Wall Detection by Lateral Line Sensory System of Fish

Abstract

This paper investigates modeling of the lateral line of a fish as it approaches a wall. The lateral line system consists of the canal neuromasts (CNs) and superficial neuromasts (SNs). The relative roles of the CNs and SNs in this sensing task is investigated. The CNs detect pressure gradient on the fish’s skin, while SNs detect velocity near the skin. In order to relate these pressure and velocity distribution on the surface of the fish to its surrounding flow, we consider a potential flow coupled with a boundary layer model around the fish’s body. An exact solution is derived by assuming the fish to be infinitesimally thin. For fish-like bodies with finite thickness, the panel method is used to calculate the potential flow around the body.
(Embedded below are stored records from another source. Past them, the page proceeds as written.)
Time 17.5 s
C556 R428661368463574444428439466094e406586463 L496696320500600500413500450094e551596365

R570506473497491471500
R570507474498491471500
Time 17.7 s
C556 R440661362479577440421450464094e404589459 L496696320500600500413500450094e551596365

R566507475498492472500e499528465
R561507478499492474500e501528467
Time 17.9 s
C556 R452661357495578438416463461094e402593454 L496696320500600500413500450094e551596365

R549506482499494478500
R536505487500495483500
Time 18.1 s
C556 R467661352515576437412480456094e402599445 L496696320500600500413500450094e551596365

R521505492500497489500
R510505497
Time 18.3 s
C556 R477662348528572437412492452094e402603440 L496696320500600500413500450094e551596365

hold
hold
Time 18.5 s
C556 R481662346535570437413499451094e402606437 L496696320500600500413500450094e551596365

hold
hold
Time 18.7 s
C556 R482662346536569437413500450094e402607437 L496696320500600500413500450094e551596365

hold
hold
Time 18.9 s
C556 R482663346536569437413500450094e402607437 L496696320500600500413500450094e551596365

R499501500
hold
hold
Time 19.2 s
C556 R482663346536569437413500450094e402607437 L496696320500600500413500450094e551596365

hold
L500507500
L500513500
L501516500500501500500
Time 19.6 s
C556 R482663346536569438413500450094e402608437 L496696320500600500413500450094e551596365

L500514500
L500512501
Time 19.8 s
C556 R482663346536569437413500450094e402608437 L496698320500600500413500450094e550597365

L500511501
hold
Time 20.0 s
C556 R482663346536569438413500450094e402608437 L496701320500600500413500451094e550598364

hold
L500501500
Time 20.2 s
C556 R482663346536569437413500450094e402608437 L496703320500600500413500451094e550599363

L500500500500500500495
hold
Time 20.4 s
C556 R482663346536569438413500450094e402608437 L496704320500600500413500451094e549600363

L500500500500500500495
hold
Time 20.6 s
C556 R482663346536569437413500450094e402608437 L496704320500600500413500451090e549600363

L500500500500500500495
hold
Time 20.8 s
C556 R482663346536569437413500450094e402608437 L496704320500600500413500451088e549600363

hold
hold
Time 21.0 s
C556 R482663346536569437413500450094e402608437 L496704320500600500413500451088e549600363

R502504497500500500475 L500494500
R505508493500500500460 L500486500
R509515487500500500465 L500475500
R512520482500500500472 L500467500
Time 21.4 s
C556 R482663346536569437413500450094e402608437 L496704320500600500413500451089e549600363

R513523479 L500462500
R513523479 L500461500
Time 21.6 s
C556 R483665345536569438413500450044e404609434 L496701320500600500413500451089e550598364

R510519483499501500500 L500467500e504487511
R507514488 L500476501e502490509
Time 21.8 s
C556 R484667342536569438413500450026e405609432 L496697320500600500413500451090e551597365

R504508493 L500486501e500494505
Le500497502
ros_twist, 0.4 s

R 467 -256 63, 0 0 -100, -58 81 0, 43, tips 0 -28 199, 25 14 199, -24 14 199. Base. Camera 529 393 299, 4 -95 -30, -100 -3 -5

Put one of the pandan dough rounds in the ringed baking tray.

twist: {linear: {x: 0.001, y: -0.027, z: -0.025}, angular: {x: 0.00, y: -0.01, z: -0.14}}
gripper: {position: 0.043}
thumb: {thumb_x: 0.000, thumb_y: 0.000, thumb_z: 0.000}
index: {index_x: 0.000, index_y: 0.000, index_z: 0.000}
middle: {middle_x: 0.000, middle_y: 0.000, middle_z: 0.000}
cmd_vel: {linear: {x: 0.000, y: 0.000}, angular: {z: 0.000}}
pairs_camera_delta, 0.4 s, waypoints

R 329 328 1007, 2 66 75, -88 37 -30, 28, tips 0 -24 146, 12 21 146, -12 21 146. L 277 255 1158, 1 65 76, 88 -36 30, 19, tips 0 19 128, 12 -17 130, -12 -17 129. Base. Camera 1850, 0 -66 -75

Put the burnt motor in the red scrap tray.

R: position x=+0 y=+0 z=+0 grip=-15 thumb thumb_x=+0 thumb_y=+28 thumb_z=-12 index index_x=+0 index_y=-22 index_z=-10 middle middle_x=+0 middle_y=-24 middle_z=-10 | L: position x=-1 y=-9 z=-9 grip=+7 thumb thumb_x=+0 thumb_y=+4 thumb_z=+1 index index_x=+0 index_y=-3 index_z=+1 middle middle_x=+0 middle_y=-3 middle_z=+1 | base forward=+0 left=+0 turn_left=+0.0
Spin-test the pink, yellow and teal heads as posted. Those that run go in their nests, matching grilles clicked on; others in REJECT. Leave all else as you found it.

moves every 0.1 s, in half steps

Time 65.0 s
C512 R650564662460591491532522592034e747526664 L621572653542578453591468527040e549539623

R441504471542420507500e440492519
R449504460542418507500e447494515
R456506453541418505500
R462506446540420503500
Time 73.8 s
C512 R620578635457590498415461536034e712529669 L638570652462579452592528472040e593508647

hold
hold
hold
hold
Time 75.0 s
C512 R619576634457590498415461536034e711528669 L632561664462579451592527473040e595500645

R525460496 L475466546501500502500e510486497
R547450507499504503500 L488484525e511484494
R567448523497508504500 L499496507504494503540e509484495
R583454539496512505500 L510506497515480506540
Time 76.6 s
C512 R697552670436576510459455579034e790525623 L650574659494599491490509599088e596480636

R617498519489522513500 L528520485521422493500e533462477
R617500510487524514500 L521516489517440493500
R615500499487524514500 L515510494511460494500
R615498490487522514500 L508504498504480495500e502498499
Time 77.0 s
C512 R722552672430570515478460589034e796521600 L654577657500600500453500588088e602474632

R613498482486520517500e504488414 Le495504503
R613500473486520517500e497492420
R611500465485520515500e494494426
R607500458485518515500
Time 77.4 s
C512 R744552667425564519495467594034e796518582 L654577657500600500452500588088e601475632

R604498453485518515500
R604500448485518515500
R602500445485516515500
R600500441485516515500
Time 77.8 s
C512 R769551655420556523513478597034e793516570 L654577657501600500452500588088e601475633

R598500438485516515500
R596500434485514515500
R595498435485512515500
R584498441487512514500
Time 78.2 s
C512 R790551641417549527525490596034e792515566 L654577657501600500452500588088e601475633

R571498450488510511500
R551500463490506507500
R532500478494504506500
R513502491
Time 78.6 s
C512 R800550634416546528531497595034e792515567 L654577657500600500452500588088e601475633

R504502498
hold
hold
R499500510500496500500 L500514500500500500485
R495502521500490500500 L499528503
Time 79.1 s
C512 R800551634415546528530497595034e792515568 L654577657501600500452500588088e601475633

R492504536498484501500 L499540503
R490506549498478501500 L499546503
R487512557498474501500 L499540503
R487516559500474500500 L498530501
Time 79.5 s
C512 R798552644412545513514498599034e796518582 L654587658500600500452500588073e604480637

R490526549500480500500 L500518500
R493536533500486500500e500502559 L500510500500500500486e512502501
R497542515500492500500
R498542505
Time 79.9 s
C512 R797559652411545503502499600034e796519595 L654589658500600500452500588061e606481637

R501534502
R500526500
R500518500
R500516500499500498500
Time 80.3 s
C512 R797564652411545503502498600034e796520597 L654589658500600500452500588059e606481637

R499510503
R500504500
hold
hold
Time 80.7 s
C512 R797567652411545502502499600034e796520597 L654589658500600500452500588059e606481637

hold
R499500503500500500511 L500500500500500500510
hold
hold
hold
This outer potential flow solution is matched with the boundary layer integral method, to obtain a full viscous solution. The results show that the flow field changes significantly on the wall side of the fish as it approaches the wall, but the changes is mostly observed in a small region around the fish’s head, where the body has high surface curvature. This sensitivity could explain the observed higher concentration of CNs in the head region of most fish. Furthermore, local extreme points may be found in the pressure gradient curve and surface stress curve that correlated to a wall distance while the fish is close to the wall. The analysis of this paper demonstrates that a lateral line sensory system could produce enough information for detecting an upcoming wall.